Managing System Logs (Running Linux)

8.3. Managing System Logs

The syslogd utility logs various kinds of system activity, such as debugging output from sendmail and warnings printed by the kernel. syslogd runs as a daemon and is usually started in one of the rc files at boot time.

The file /etc/syslog.conf is used to control where syslogd records information. Such a file might look like the following:

*.info;*.notice    /var/log/messages 
mail.debug         /var/log/maillog 
*.warn             /var/log/syslog 
kern.emerg         /dev/console

The first field of each line lists the kinds of messages that should be logged, and the second field lists the location where they should be logged. The first field is of the format:

facility.level [; facility.level … ]

where facility is the system application or facility generating the message, and level is the severity of the message.

For example, facility can be mail (for the mail daemon), kern (for the kernel), user (for user programs), or auth (for authentication programs such as login or su). An asterisk in this field specifies all facilities.

level can be (in increasing severity): debug, info, notice, warning, err, crit, alert, or emerg.

In the previous /etc/syslog.conf, we see that all messages of severity info and notice are logged to /var/log/messages, all debug messages from the mail daemon are logged to /var/log/maillog, and all warn messages are logged to /var/log/syslog. Also, any emerg warnings from the kernel are sent to the console (which is the current virtual console, or an xterm started with the -C option).

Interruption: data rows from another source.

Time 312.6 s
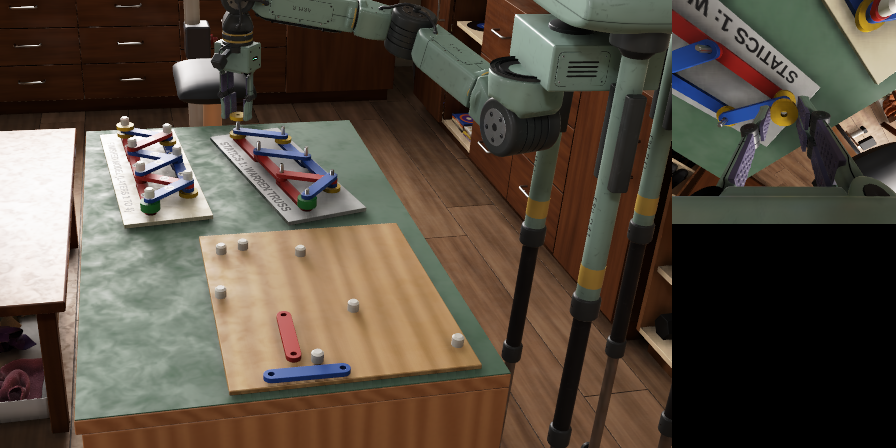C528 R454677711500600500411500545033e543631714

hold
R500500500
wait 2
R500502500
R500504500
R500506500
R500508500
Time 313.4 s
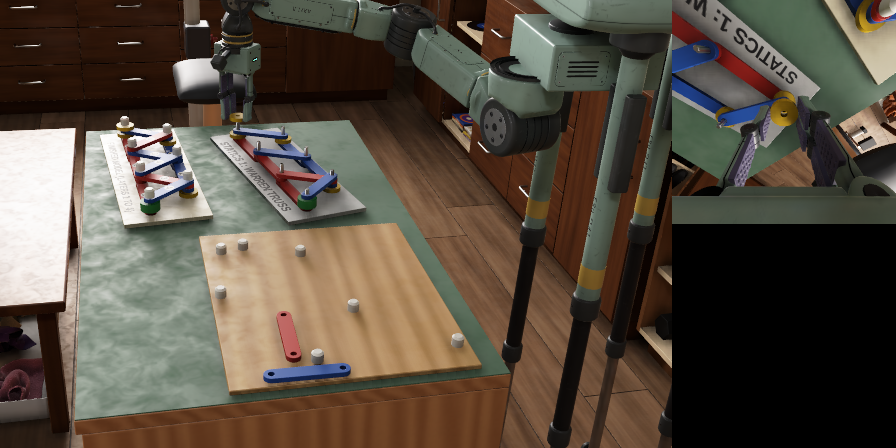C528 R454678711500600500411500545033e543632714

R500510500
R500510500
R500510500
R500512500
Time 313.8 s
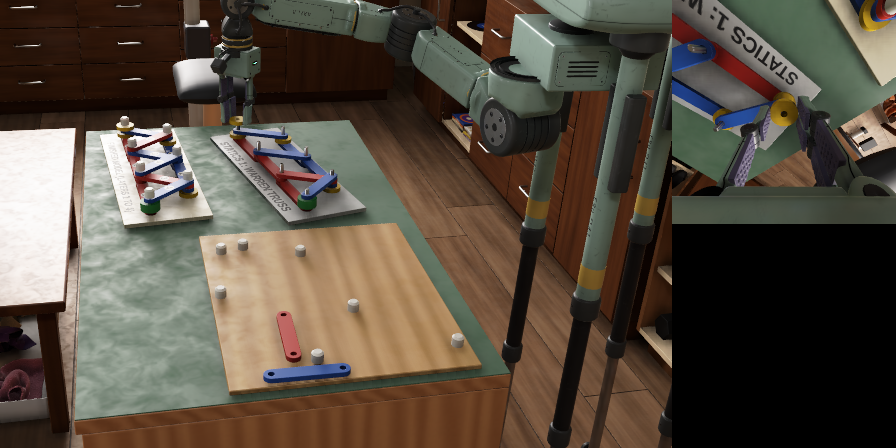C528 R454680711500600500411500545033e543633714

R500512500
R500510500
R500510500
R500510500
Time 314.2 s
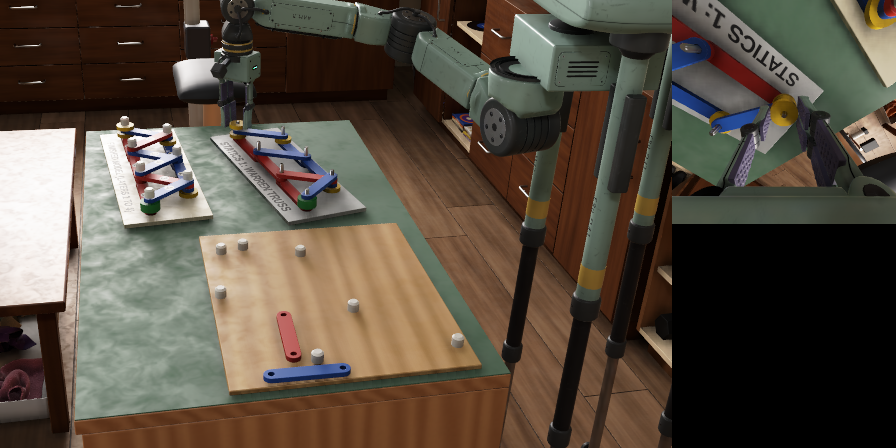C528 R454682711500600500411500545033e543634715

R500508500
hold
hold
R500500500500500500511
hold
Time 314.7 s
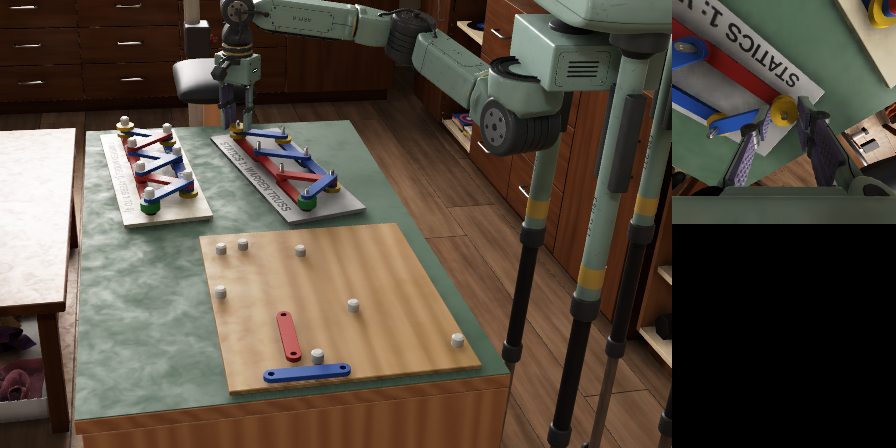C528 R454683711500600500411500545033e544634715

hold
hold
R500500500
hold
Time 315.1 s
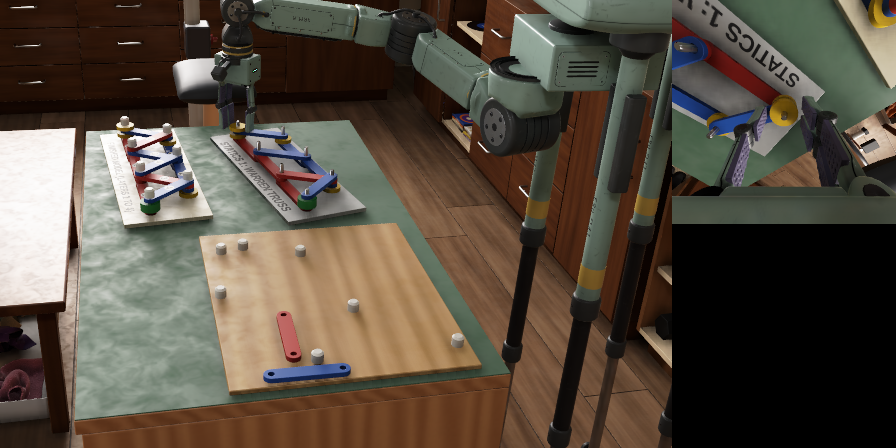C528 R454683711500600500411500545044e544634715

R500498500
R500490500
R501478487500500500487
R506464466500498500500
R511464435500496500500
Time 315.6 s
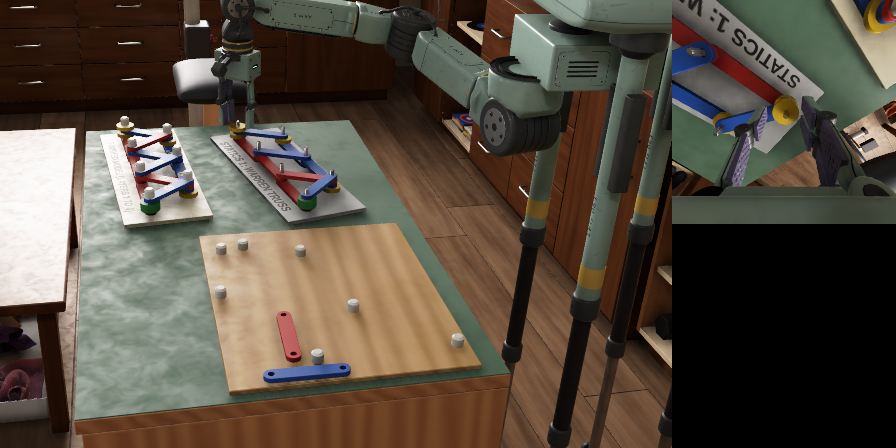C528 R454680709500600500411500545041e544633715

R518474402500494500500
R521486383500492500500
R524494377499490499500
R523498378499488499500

The messages logged by syslogd usually include the date, an indication of what process or facility delivered the message, and the message itself--all on one line. For example, a kernel error message indicating a problem with data on an ext2fs filesystem might appear in the log files as:

Dec  1 21:03:35 loomer kernel: EXT2-fs error (device 3/2): 
  ext2_check_blocks_bit map: Wrong free blocks count in super block, 
  stored = 27202, counted = 27853

Dec 11 15:31:51 loomer su: mdw on /dev/ttyp3

Log files can be important in tracking down system problems. If a log file grows too large, you can delete it using rm; it will be recreated when syslogd starts up again.

Your system probably comes equipped with a running syslogd and an /etc/syslog.conf that does the right thing. However, it's important to know where your log files are and what programs they represent. If you need to log many messages (say, debugging messages from the kernel, which can be very verbose) you can edit syslog.conf and tell syslogd to reread its configuration file with the command:

kill -HUP `cat /var/run/syslog.pid`

Note the use of backquotes to obtain the process ID of syslogd, contained in /var/run/syslog.pid.

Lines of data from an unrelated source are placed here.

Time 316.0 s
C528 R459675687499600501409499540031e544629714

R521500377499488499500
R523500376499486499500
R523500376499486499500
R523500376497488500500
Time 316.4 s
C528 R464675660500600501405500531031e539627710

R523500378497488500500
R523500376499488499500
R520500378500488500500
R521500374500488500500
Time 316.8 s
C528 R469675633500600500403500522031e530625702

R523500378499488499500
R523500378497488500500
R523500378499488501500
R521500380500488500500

Other system logs might be available as well. These include:

/var/log/wtmp

Note that the format of the wtmp and utmp files differs from system to system. Some programs may be compiled to expect one format and others another format. For this reason, commands that use the files may produce confusing or inaccurate information--especially if the files become corrupted by a program that writes information to them in the wrong format.

Logfiles can get quite large, and if you do not have the necessary hard disk space, you have to do something about your partitions being filled too fast. Of course, you can delete the log files from time to time, but you may not want to do this, since the log files also contain information that can be valuable in crisis situations.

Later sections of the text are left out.